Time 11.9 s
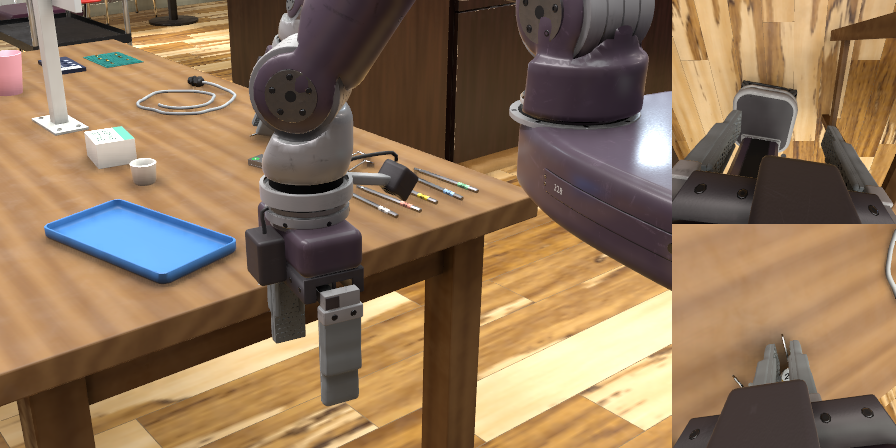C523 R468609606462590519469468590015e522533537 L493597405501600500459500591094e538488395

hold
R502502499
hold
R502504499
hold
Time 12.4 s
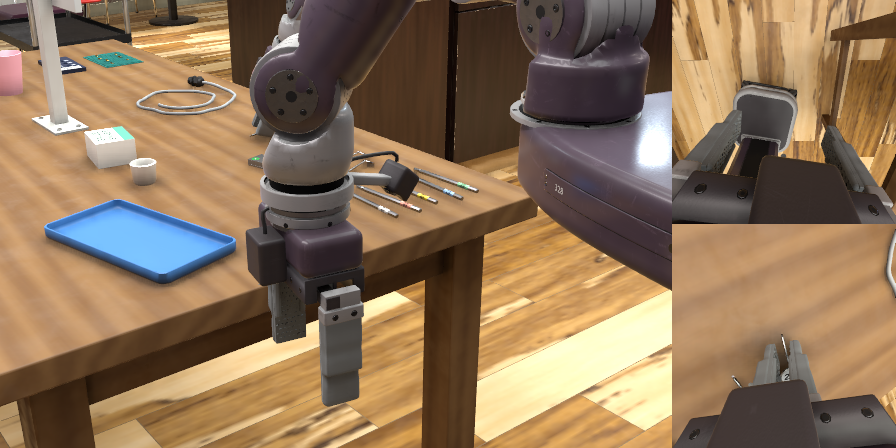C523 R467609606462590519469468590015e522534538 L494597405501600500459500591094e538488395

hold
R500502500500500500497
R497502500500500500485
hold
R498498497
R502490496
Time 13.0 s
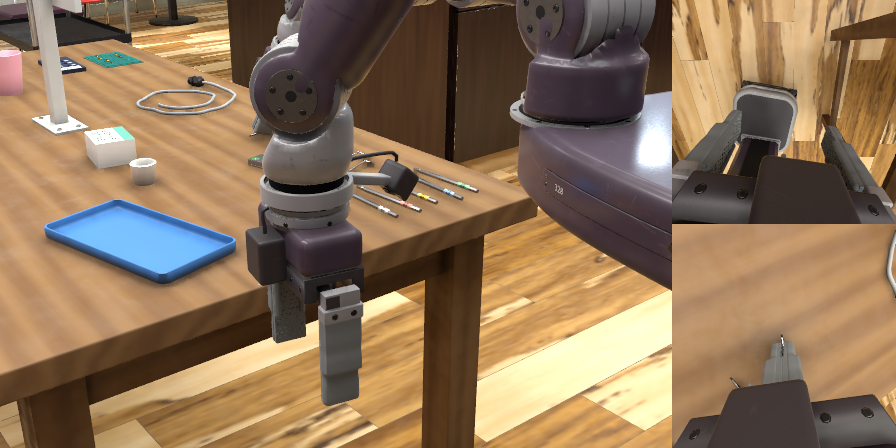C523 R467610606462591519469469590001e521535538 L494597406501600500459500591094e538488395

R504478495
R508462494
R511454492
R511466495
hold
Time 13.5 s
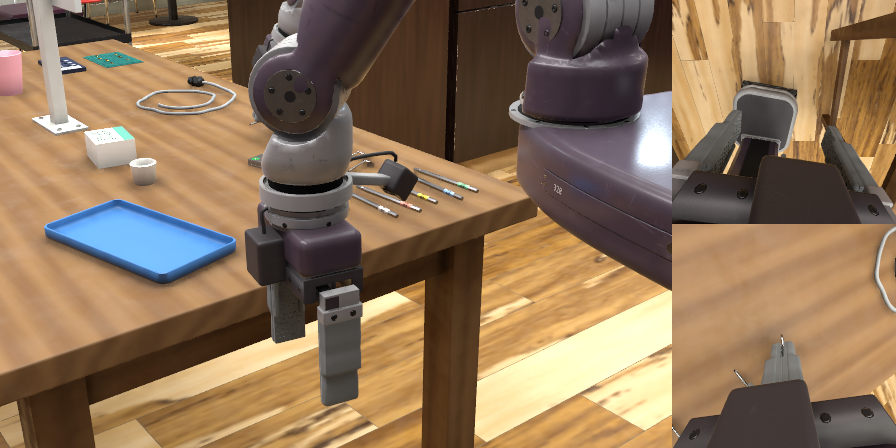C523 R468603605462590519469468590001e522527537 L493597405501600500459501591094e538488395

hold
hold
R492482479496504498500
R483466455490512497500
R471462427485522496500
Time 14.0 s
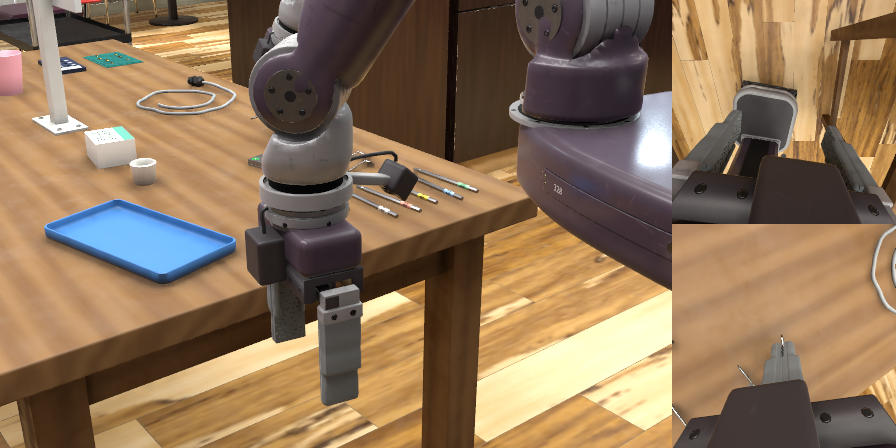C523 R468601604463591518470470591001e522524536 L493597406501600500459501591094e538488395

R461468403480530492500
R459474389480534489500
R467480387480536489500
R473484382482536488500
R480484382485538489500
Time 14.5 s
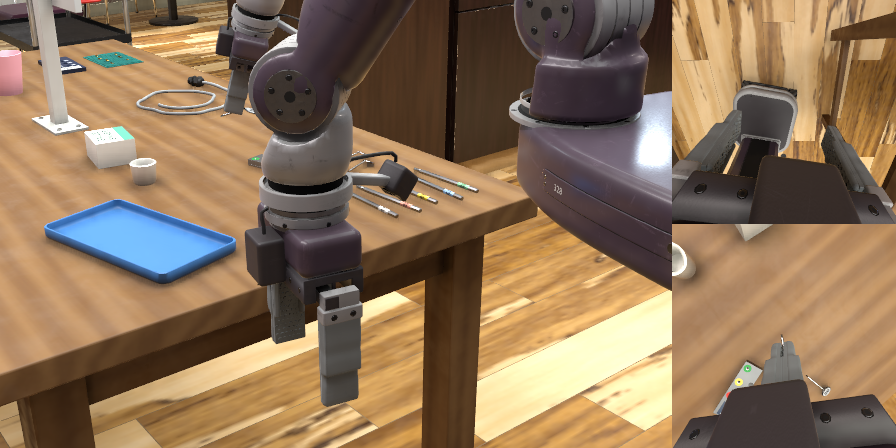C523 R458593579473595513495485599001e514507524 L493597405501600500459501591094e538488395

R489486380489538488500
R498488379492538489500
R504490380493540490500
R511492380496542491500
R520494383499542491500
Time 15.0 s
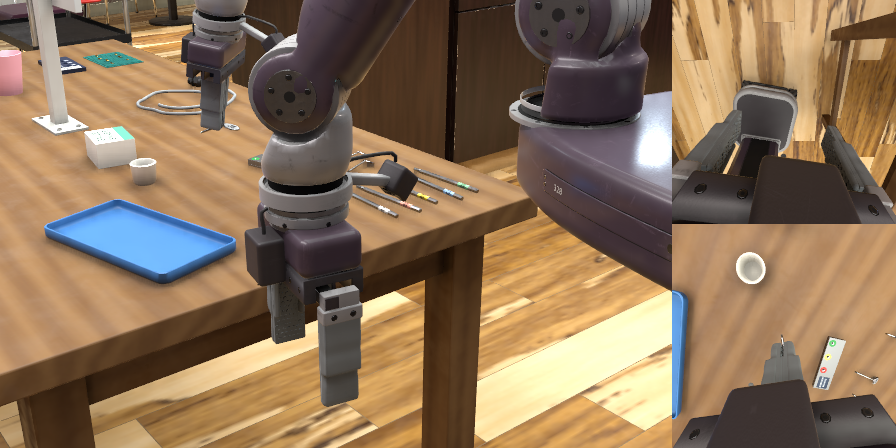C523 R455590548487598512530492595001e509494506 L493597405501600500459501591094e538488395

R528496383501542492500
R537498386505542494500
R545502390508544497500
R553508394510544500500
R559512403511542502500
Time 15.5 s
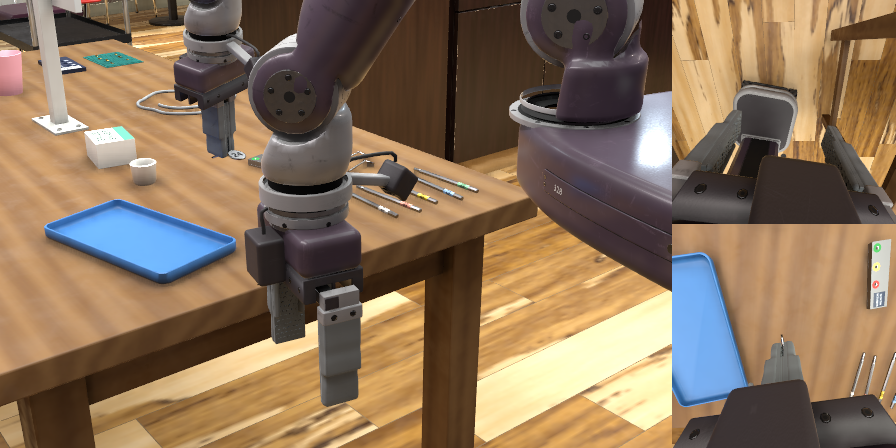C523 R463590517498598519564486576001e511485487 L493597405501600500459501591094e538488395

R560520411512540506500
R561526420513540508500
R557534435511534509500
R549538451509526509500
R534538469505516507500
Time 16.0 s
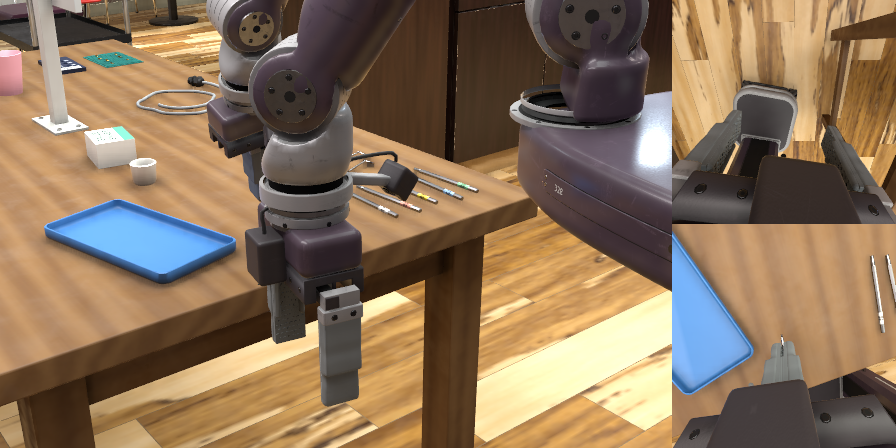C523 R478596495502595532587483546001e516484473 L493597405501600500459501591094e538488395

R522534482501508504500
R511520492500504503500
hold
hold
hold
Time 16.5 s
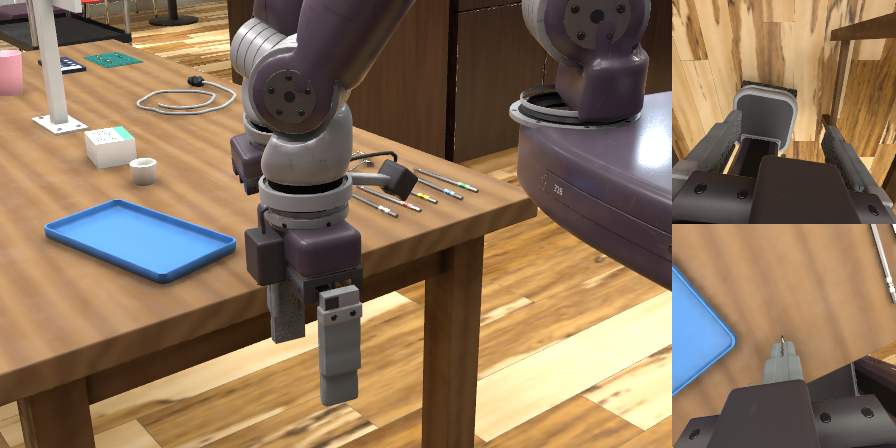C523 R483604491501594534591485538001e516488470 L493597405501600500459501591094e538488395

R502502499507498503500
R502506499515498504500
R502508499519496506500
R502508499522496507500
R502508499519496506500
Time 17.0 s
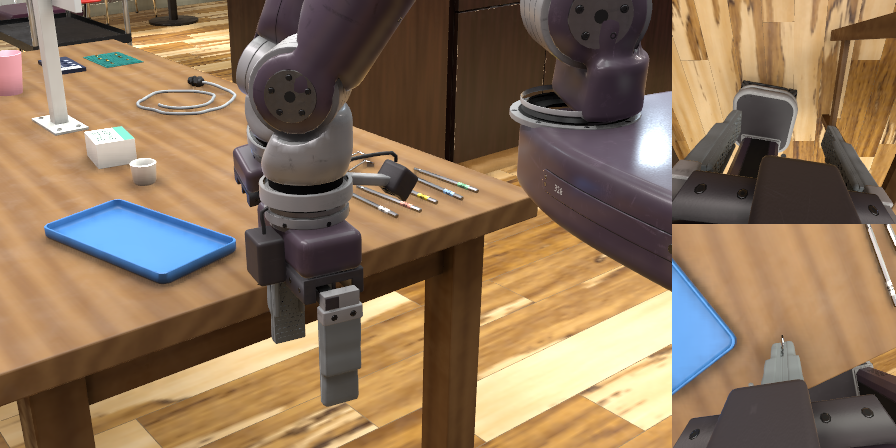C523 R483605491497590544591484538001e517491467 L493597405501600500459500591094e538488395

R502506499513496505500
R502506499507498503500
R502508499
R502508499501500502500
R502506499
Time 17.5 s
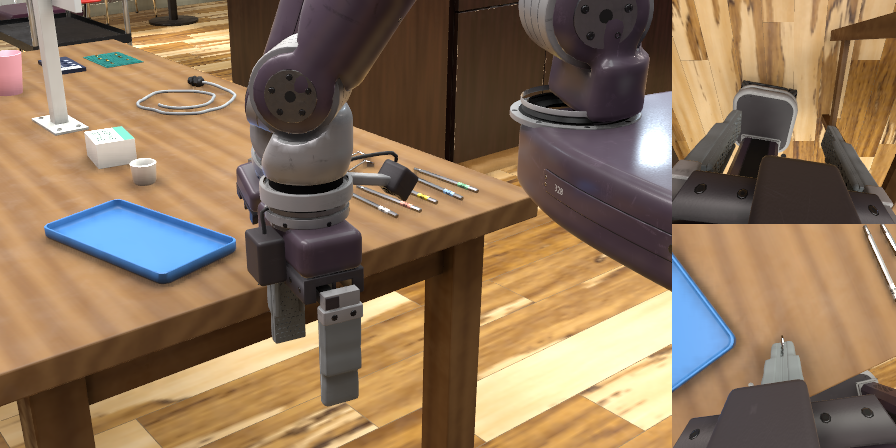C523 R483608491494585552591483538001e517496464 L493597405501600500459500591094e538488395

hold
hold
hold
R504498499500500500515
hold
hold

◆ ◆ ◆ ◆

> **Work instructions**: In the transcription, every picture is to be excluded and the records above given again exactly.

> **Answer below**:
Time 11.9 s
C523 R468609606462590519469468590015e522533537 L493597405501600500459500591094e538488395

hold
R502502499
hold
R502504499
hold
Time 12.4 s
C523 R467609606462590519469468590015e522534538 L494597405501600500459500591094e538488395

hold
R500502500500500500497
R497502500500500500485
hold
R498498497
R502490496
Time 13.0 s
C523 R467610606462591519469469590001e521535538 L494597406501600500459500591094e538488395

R504478495
R508462494
R511454492
R511466495
hold
Time 13.5 s
C523 R468603605462590519469468590001e522527537 L493597405501600500459501591094e538488395

hold
hold
R492482479496504498500
R483466455490512497500
R471462427485522496500
Time 14.0 s
C523 R468601604463591518470470591001e522524536 L493597406501600500459501591094e538488395

R461468403480530492500
R459474389480534489500
R467480387480536489500
R473484382482536488500
R480484382485538489500
Time 14.5 s
C523 R458593579473595513495485599001e514507524 L493597405501600500459501591094e538488395

R489486380489538488500
R498488379492538489500
R504490380493540490500
R511492380496542491500
R520494383499542491500
Time 15.0 s
C523 R455590548487598512530492595001e509494506 L493597405501600500459501591094e538488395

R528496383501542492500
R537498386505542494500
R545502390508544497500
R553508394510544500500
R559512403511542502500
Time 15.5 s
C523 R463590517498598519564486576001e511485487 L493597405501600500459501591094e538488395

R560520411512540506500
R561526420513540508500
R557534435511534509500
R549538451509526509500
R534538469505516507500
Time 16.0 s
C523 R478596495502595532587483546001e516484473 L493597405501600500459501591094e538488395

R522534482501508504500
R511520492500504503500
hold
hold
hold
Time 16.5 s
C523 R483604491501594534591485538001e516488470 L493597405501600500459501591094e538488395

R502502499507498503500
R502506499515498504500
R502508499519496506500
R502508499522496507500
R502508499519496506500
Time 17.0 s
C523 R483605491497590544591484538001e517491467 L493597405501600500459500591094e538488395

R502506499513496505500
R502506499507498503500
R502508499
R502508499501500502500
R502506499
Time 17.5 s
C523 R483608491494585552591483538001e517496464 L493597405501600500459500591094e538488395

hold
hold
hold
R504498499500500500515
hold
hold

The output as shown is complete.